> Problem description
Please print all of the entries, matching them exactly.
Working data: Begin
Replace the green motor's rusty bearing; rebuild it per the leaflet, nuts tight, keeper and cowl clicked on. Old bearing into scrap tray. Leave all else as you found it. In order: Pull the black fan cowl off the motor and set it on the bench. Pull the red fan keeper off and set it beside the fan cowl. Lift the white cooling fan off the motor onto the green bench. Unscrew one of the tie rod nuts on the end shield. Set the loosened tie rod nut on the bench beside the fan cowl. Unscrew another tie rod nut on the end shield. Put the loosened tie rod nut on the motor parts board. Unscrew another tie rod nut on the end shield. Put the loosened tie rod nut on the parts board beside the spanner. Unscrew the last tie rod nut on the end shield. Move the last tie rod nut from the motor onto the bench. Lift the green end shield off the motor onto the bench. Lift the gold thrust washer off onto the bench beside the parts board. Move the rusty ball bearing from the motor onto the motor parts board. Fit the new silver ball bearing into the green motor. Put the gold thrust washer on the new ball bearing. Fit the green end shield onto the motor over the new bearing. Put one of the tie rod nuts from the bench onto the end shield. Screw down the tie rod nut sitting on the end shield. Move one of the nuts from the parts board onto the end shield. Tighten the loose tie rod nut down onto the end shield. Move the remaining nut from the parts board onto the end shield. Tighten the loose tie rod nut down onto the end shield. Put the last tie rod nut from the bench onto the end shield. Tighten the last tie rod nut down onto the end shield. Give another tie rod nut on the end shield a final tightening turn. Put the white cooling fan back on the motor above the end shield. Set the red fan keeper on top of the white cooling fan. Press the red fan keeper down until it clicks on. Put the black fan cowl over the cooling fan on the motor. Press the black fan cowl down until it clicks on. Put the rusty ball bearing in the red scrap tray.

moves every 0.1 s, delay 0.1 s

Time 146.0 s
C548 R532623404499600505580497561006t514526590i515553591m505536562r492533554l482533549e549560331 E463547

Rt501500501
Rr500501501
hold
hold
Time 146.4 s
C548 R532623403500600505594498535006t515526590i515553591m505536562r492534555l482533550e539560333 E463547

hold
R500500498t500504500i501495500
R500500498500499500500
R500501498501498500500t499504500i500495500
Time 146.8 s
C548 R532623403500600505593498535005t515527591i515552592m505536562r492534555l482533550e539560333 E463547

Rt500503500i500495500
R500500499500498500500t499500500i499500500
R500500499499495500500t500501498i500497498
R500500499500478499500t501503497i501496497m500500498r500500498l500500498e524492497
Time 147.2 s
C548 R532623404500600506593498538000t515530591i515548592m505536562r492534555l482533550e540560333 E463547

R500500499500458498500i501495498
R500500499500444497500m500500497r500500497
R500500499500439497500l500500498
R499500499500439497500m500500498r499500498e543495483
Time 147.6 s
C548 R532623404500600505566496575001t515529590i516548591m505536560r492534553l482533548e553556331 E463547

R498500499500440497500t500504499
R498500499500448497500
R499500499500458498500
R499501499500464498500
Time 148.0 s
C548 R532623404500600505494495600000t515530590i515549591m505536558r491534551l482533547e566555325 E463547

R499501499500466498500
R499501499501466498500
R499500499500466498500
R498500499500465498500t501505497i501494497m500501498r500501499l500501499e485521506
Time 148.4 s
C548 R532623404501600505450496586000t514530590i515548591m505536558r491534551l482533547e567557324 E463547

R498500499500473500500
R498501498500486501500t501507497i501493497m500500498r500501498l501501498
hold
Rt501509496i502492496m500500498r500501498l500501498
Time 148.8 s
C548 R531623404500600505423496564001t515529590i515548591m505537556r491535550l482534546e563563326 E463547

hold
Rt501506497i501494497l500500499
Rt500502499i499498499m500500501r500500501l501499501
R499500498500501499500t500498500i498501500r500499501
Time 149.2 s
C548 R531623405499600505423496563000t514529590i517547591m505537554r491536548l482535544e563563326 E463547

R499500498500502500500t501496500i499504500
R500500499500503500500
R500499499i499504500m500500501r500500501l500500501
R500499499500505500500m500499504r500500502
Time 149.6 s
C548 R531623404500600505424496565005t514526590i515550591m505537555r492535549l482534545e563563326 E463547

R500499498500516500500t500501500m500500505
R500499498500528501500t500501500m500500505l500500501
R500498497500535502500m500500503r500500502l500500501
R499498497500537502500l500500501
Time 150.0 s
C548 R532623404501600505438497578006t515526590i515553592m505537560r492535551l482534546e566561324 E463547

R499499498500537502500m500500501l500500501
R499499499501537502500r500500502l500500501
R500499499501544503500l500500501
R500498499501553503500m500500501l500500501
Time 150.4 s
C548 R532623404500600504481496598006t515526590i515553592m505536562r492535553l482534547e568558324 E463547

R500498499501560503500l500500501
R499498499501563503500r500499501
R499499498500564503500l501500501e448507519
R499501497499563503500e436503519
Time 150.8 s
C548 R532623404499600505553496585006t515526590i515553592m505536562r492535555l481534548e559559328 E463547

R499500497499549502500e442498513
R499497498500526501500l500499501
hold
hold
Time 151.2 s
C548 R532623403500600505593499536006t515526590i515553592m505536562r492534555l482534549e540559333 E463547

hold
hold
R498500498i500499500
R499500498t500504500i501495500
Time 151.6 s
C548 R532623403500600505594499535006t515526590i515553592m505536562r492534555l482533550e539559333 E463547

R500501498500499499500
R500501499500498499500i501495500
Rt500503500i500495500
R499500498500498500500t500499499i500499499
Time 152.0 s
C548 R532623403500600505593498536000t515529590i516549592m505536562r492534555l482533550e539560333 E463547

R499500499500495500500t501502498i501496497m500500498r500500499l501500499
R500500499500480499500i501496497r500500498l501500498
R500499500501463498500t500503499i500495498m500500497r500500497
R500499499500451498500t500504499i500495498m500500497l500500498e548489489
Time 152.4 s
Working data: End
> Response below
Replace the green motor's rusty bearing; rebuild it per the leaflet, nuts tight, keeper and cowl clicked on. Old bearing into scrap tray. Leave all else as you found it. In order: Pull the black fan cowl off the motor and set it on the bench. Pull the red fan keeper off and set it beside the fan cowl. Lift the white cooling fan off the motor onto the green bench. Unscrew one of the tie rod nuts on the end shield. Set the loosened tie rod nut on the bench beside the fan cowl. Unscrew another tie rod nut on the end shield. Put the loosened tie rod nut on the motor parts board. Unscrew another tie rod nut on the end shield. Put the loosened tie rod nut on the parts board beside the spanner. Unscrew the last tie rod nut on the end shield. Move the last tie rod nut from the motor onto the bench. Lift the green end shield off the motor onto the bench. Lift the gold thrust washer off onto the bench beside the parts board. Move the rusty ball bearing from the motor onto the motor parts board. Fit the new silver ball bearing into the green motor. Put the gold thrust washer on the new ball bearing. Fit the green end shield onto the motor over the new bearing. Put one of the tie rod nuts from the bench onto the end shield. Screw down the tie rod nut sitting on the end shield. Move one of the nuts from the parts board onto the end shield. Tighten the loose tie rod nut down onto the end shield. Move the remaining nut from the parts board onto the end shield. Tighten the loose tie rod nut down onto the end shield. Put the last tie rod nut from the bench onto the end shield. Tighten the last tie rod nut down onto the end shield. Give another tie rod nut on the end shield a final tightening turn. Put the white cooling fan back on the motor above the end shield. Set the red fan keeper on top of the white cooling fan. Press the red fan keeper down until it clicks on. Put the black fan cowl over the cooling fan on the motor. Press the black fan cowl down until it clicks on. Put the rusty ball bearing in the red scrap tray.

moves every 0.1 s, delay 0.1 s

Time 146.0 s
C548 R532623404499600505580497561006t514526590i515553591m505536562r492533554l482533549e549560331 E463547

Rt501500501
Rr500501501
hold
hold
Time 146.4 s
C548 R532623403500600505594498535006t515526590i515553591m505536562r492534555l482533550e539560333 E463547

hold
R500500498t500504500i501495500
R500500498500499500500
R500501498501498500500t499504500i500495500
Time 146.8 s
C548 R532623403500600505593498535005t515527591i515552592m505536562r492534555l482533550e539560333 E463547

Rt500503500i500495500
R500500499500498500500t499500500i499500500
R500500499499495500500t500501498i500497498
R500500499500478499500t501503497i501496497m500500498r500500498l500500498e524492497
Time 147.2 s
C548 R532623404500600506593498538000t515530591i515548592m505536562r492534555l482533550e540560333 E463547

R500500499500458498500i501495498
R500500499500444497500m500500497r500500497
R500500499500439497500l500500498
R499500499500439497500m500500498r499500498e543495483
Time 147.6 s
C548 R532623404500600505566496575001t515529590i516548591m505536560r492534553l482533548e553556331 E463547

R498500499500440497500t500504499
R498500499500448497500
R499500499500458498500
R499501499500464498500
Time 148.0 s
C548 R532623404500600505494495600000t515530590i515549591m505536558r491534551l482533547e566555325 E463547

R499501499500466498500
R499501499501466498500
R499500499500466498500
R498500499500465498500t501505497i501494497m500501498r500501499l500501499e485521506
Time 148.4 s
C548 R532623404501600505450496586000t514530590i515548591m505536558r491534551l482533547e567557324 E463547

R498500499500473500500
R498501498500486501500t501507497i501493497m500500498r500501498l501501498
hold
Rt501509496i502492496m500500498r500501498l500501498
Time 148.8 s
C548 R531623404500600505423496564001t515529590i515548591m505537556r491535550l482534546e563563326 E463547

hold
Rt501506497i501494497l500500499
Rt500502499i499498499m500500501r500500501l501499501
R499500498500501499500t500498500i498501500r500499501
Time 149.2 s
C548 R531623405499600505423496563000t514529590i517547591m505537554r491536548l482535544e563563326 E463547

R499500498500502500500t501496500i499504500
R500500499500503500500
R500499499i499504500m500500501r500500501l500500501
R500499499500505500500m500499504r500500502
Time 149.6 s
C548 R531623404500600505424496565005t514526590i515550591m505537555r492535549l482534545e563563326 E463547

R500499498500516500500t500501500m500500505
R500499498500528501500t500501500m500500505l500500501
R500498497500535502500m500500503r500500502l500500501
R499498497500537502500l500500501
Time 150.0 s
C548 R532623404501600505438497578006t515526590i515553592m505537560r492535551l482534546e566561324 E463547

R499499498500537502500m500500501l500500501
R499499499501537502500r500500502l500500501
R500499499501544503500l500500501
R500498499501553503500m500500501l500500501
Time 150.4 s
C548 R532623404500600504481496598006t515526590i515553592m505536562r492535553l482534547e568558324 E463547

R500498499501560503500l500500501
R499498499501563503500r500499501
R499499498500564503500l501500501e448507519
R499501497499563503500e436503519
Time 150.8 s
C548 R532623404499600505553496585006t515526590i515553592m505536562r492535555l481534548e559559328 E463547

R499500497499549502500e442498513
R499497498500526501500l500499501
hold
hold
Time 151.2 s
C548 R532623403500600505593499536006t515526590i515553592m505536562r492534555l482534549e540559333 E463547

hold
hold
R498500498i500499500
R499500498t500504500i501495500
Time 151.6 s
C548 R532623403500600505594499535006t515526590i515553592m505536562r492534555l482533550e539559333 E463547

R500501498500499499500
R500501499500498499500i501495500
Rt500503500i500495500
R499500498500498500500t500499499i500499499
Time 152.0 s
C548 R532623403500600505593498536000t515529590i516549592m505536562r492534555l482533550e539560333 E463547

R499500499500495500500t501502498i501496497m500500498r500500499l501500499
R500500499500480499500i501496497r500500498l501500498
R500499500501463498500t500503499i500495498m500500497r500500497
R500499499500451498500t500504499i500495498m500500497l500500498e548489489
Time 152.4 s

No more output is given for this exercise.